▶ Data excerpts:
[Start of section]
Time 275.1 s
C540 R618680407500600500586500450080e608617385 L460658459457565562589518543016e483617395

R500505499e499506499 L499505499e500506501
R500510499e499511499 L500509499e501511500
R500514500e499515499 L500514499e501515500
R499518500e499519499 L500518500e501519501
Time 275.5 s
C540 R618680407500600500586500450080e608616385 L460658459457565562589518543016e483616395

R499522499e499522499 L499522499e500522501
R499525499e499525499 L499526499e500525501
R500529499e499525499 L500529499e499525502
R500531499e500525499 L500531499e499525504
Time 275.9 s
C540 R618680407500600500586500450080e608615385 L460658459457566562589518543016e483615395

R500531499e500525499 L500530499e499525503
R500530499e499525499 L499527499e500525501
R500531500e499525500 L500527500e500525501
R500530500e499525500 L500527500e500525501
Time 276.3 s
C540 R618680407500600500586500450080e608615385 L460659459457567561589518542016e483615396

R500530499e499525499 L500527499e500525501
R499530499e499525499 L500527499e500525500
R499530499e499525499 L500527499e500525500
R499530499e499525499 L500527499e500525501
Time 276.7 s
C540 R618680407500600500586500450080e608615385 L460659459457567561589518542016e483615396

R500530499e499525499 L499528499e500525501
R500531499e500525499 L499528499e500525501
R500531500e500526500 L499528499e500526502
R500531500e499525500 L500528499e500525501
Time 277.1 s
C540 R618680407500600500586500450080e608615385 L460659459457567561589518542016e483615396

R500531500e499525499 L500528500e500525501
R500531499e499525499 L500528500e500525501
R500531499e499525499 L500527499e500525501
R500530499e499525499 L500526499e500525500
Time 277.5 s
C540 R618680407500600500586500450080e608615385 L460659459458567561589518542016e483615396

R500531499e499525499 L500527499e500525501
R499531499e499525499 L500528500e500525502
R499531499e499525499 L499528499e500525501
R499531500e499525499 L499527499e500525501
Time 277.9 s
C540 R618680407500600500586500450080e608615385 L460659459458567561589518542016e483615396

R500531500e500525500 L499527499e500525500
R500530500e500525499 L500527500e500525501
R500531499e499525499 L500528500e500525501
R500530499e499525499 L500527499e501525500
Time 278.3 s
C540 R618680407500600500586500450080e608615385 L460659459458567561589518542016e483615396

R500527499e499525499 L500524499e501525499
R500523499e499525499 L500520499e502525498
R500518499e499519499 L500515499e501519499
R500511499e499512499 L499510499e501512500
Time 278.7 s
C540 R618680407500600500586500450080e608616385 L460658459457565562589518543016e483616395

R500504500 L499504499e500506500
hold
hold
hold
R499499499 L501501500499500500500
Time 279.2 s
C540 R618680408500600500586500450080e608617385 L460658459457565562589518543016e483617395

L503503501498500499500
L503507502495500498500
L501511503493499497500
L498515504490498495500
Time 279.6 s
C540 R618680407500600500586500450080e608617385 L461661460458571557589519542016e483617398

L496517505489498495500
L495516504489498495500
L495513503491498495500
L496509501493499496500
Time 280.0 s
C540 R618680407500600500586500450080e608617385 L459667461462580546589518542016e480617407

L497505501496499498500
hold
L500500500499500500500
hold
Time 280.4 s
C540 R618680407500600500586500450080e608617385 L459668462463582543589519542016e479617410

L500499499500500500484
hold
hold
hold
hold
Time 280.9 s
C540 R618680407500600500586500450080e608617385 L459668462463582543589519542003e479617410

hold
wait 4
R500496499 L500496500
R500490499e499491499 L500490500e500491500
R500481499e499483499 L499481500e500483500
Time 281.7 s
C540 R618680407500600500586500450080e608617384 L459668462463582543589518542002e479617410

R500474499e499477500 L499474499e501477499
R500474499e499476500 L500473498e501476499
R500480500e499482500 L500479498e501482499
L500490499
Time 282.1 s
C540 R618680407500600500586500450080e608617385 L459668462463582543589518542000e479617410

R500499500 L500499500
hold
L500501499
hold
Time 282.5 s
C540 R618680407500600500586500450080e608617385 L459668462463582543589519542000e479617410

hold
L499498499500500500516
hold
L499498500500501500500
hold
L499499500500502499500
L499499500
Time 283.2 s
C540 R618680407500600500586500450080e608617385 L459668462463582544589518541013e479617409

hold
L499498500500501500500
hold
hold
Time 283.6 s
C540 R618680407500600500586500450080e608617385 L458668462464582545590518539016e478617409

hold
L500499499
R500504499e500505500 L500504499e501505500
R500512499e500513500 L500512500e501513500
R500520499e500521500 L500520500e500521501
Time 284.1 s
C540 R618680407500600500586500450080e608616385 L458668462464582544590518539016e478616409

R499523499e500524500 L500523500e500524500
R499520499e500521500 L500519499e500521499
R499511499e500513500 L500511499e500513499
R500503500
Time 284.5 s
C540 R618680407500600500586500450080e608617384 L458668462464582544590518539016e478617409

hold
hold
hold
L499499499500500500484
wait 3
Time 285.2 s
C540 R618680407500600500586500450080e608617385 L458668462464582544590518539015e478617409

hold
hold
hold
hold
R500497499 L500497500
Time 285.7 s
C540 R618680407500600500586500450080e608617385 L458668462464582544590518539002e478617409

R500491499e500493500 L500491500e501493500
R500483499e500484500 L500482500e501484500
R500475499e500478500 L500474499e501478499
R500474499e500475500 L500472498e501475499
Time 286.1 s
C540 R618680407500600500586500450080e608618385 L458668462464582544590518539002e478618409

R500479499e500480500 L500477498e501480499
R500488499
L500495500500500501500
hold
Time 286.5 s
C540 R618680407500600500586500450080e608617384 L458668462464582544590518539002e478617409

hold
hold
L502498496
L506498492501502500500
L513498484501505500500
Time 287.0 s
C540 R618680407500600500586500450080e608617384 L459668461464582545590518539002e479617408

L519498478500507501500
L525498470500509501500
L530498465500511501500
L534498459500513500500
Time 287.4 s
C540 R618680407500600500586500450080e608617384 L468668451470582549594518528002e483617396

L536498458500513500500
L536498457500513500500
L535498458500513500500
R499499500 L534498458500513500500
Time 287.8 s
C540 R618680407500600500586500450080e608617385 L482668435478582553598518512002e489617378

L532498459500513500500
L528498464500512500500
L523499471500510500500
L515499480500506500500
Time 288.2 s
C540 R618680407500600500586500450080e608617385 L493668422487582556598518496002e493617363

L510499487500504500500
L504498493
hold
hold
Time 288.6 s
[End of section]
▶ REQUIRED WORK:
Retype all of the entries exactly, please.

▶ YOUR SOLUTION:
Time 275.1 s
C540 R618680407500600500586500450080e608617385 L460658459457565562589518543016e483617395

R500505499e499506499 L499505499e500506501
R500510499e499511499 L500509499e501511500
R500514500e499515499 L500514499e501515500
R499518500e499519499 L500518500e501519501
Time 275.5 s
C540 R618680407500600500586500450080e608616385 L460658459457565562589518543016e483616395

R499522499e499522499 L499522499e500522501
R499525499e499525499 L499526499e500525501
R500529499e499525499 L500529499e499525502
R500531499e500525499 L500531499e499525504
Time 275.9 s
C540 R618680407500600500586500450080e608615385 L460658459457566562589518543016e483615395

R500531499e500525499 L500530499e499525503
R500530499e499525499 L499527499e500525501
R500531500e499525500 L500527500e500525501
R500530500e499525500 L500527500e500525501
Time 276.3 s
C540 R618680407500600500586500450080e608615385 L460659459457567561589518542016e483615396

R500530499e499525499 L500527499e500525501
R499530499e499525499 L500527499e500525500
R499530499e499525499 L500527499e500525500
R499530499e499525499 L500527499e500525501
Time 276.7 s
C540 R618680407500600500586500450080e608615385 L460659459457567561589518542016e483615396

R500530499e499525499 L499528499e500525501
R500531499e500525499 L499528499e500525501
R500531500e500526500 L499528499e500526502
R500531500e499525500 L500528499e500525501
Time 277.1 s
C540 R618680407500600500586500450080e608615385 L460659459457567561589518542016e483615396

R500531500e499525499 L500528500e500525501
R500531499e499525499 L500528500e500525501
R500531499e499525499 L500527499e500525501
R500530499e499525499 L500526499e500525500
Time 277.5 s
C540 R618680407500600500586500450080e608615385 L460659459458567561589518542016e483615396

R500531499e499525499 L500527499e500525501
R499531499e499525499 L500528500e500525502
R499531499e499525499 L499528499e500525501
R499531500e499525499 L499527499e500525501
Time 277.9 s
C540 R618680407500600500586500450080e608615385 L460659459458567561589518542016e483615396

R500531500e500525500 L499527499e500525500
R500530500e500525499 L500527500e500525501
R500531499e499525499 L500528500e500525501
R500530499e499525499 L500527499e501525500
Time 278.3 s
C540 R618680407500600500586500450080e608615385 L460659459458567561589518542016e483615396

R500527499e499525499 L500524499e501525499
R500523499e499525499 L500520499e502525498
R500518499e499519499 L500515499e501519499
R500511499e499512499 L499510499e501512500
Time 278.7 s
C540 R618680407500600500586500450080e608616385 L460658459457565562589518543016e483616395

R500504500 L499504499e500506500
hold
hold
hold
R499499499 L501501500499500500500
Time 279.2 s
C540 R618680408500600500586500450080e608617385 L460658459457565562589518543016e483617395

L503503501498500499500
L503507502495500498500
L501511503493499497500
L498515504490498495500
Time 279.6 s
C540 R618680407500600500586500450080e608617385 L461661460458571557589519542016e483617398

L496517505489498495500
L495516504489498495500
L495513503491498495500
L496509501493499496500
Time 280.0 s
C540 R618680407500600500586500450080e608617385 L459667461462580546589518542016e480617407

L497505501496499498500
hold
L500500500499500500500
hold
Time 280.4 s
C540 R618680407500600500586500450080e608617385 L459668462463582543589519542016e479617410

L500499499500500500484
hold
hold
hold
hold
Time 280.9 s
C540 R618680407500600500586500450080e608617385 L459668462463582543589519542003e479617410

hold
wait 4
R500496499 L500496500
R500490499e499491499 L500490500e500491500
R500481499e499483499 L499481500e500483500
Time 281.7 s
C540 R618680407500600500586500450080e608617384 L459668462463582543589518542002e479617410

R500474499e499477500 L499474499e501477499
R500474499e499476500 L500473498e501476499
R500480500e499482500 L500479498e501482499
L500490499
Time 282.1 s
C540 R618680407500600500586500450080e608617385 L459668462463582543589518542000e479617410

R500499500 L500499500
hold
L500501499
hold
Time 282.5 s
C540 R618680407500600500586500450080e608617385 L459668462463582543589519542000e479617410

hold
L499498499500500500516
hold
L499498500500501500500
hold
L499499500500502499500
L499499500
Time 283.2 s
C540 R618680407500600500586500450080e608617385 L459668462463582544589518541013e479617409

hold
L499498500500501500500
hold
hold
Time 283.6 s
C540 R618680407500600500586500450080e608617385 L458668462464582545590518539016e478617409

hold
L500499499
R500504499e500505500 L500504499e501505500
R500512499e500513500 L500512500e501513500
R500520499e500521500 L500520500e500521501
Time 284.1 s
C540 R618680407500600500586500450080e608616385 L458668462464582544590518539016e478616409

R499523499e500524500 L500523500e500524500
R499520499e500521500 L500519499e500521499
R499511499e500513500 L500511499e500513499
R500503500
Time 284.5 s
C540 R618680407500600500586500450080e608617384 L458668462464582544590518539016e478617409

hold
hold
hold
L499499499500500500484
wait 3
Time 285.2 s
C540 R618680407500600500586500450080e608617385 L458668462464582544590518539015e478617409

hold
hold
hold
hold
R500497499 L500497500
Time 285.7 s
C540 R618680407500600500586500450080e608617385 L458668462464582544590518539002e478617409

R500491499e500493500 L500491500e501493500
R500483499e500484500 L500482500e501484500
R500475499e500478500 L500474499e501478499
R500474499e500475500 L500472498e501475499
Time 286.1 s
C540 R618680407500600500586500450080e608618385 L458668462464582544590518539002e478618409

R500479499e500480500 L500477498e501480499
R500488499
L500495500500500501500
hold
Time 286.5 s
C540 R618680407500600500586500450080e608617384 L458668462464582544590518539002e478617409

hold
hold
L502498496
L506498492501502500500
L513498484501505500500
Time 287.0 s
C540 R618680407500600500586500450080e608617384 L459668461464582545590518539002e479617408

L519498478500507501500
L525498470500509501500
L530498465500511501500
L534498459500513500500
Time 287.4 s
C540 R618680407500600500586500450080e608617384 L468668451470582549594518528002e483617396

L536498458500513500500
L536498457500513500500
L535498458500513500500
R499499500 L534498458500513500500
Time 287.8 s
C540 R618680407500600500586500450080e608617385 L482668435478582553598518512002e489617378

L532498459500513500500
L528498464500512500500
L523499471500510500500
L515499480500506500500
Time 288.2 s
C540 R618680407500600500586500450080e608617385 L493668422487582556598518496002e493617363

L510499487500504500500
L504498493
hold
hold
Time 288.6 s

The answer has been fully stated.